I see my grandparents’ summer house as it falls into disrepair. Like roughly 650,000 other houses that were inhabited by East Germans for 40 years, it was returned to the former owners from the West after reunification. Those old-new owners left it vacant, then sold it at a high price to someone who left it vacant for even longer and then sold it at an even higher price. For years, the only things living under the dilapidated thatched roof were the pine martens. The house falls into disrepair, while the property transforms from a place to live into an object of speculation.
While my mother is temporarily employed in a so-called “job creation scheme” and my father is shuffling from project to project after the dissolution of the Academy of Sciences, I wander through New York, dizzy from looking up. But on the pavement of the streets, under bridges or in the subway trains, I also see those in the shadow, who were not strong enough to succeed in the capitalist society. One of them has wrapped himself from top to bottom in plastic bags and seems to have made the subway his home.
We cannot escape history; it has its place in our lives, and nowhere else. And there is no such thing as “zero hour” — no moment when history resets. Prehistory always hangs like a lead weight on the present, and post-history, which we call the future, has its roots in what is already here.
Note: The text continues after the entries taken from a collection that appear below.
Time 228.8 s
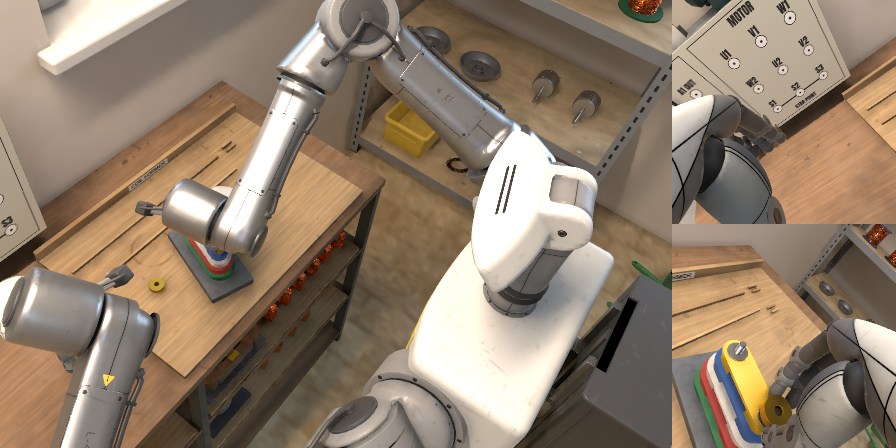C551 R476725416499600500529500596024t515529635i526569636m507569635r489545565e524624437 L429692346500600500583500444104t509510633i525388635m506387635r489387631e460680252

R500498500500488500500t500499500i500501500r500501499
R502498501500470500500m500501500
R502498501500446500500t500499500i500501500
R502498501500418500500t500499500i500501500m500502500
Even when major upheavals happen quickly, the scars are different for each generation — for the old, the middle-aged and the young.
In history books each battle has a name; an amendment to a law appears in print; new borders after a war are shown on a map. But no map shows the place where an historical event becomes a personal experience; these places only exist in each individual life. Only there does an historical moment turn into a reality that divides memory into before and after. The powerful force for change that lies in dissatisfaction and hope is sometimes crushed. Sometimes it blindly loses its way. Sometimes others use it for their own purposes. Sometimes it leads to brief happiness. Often it does not.
“In olden times, when wishing still did some good” — these words begin many a German fairy tale.
Jenny Erpenbeck is a German writer. Her novel “Kairos” won the 2024 International Booker Prize.
This essay was translated from the German by Kurt Beals.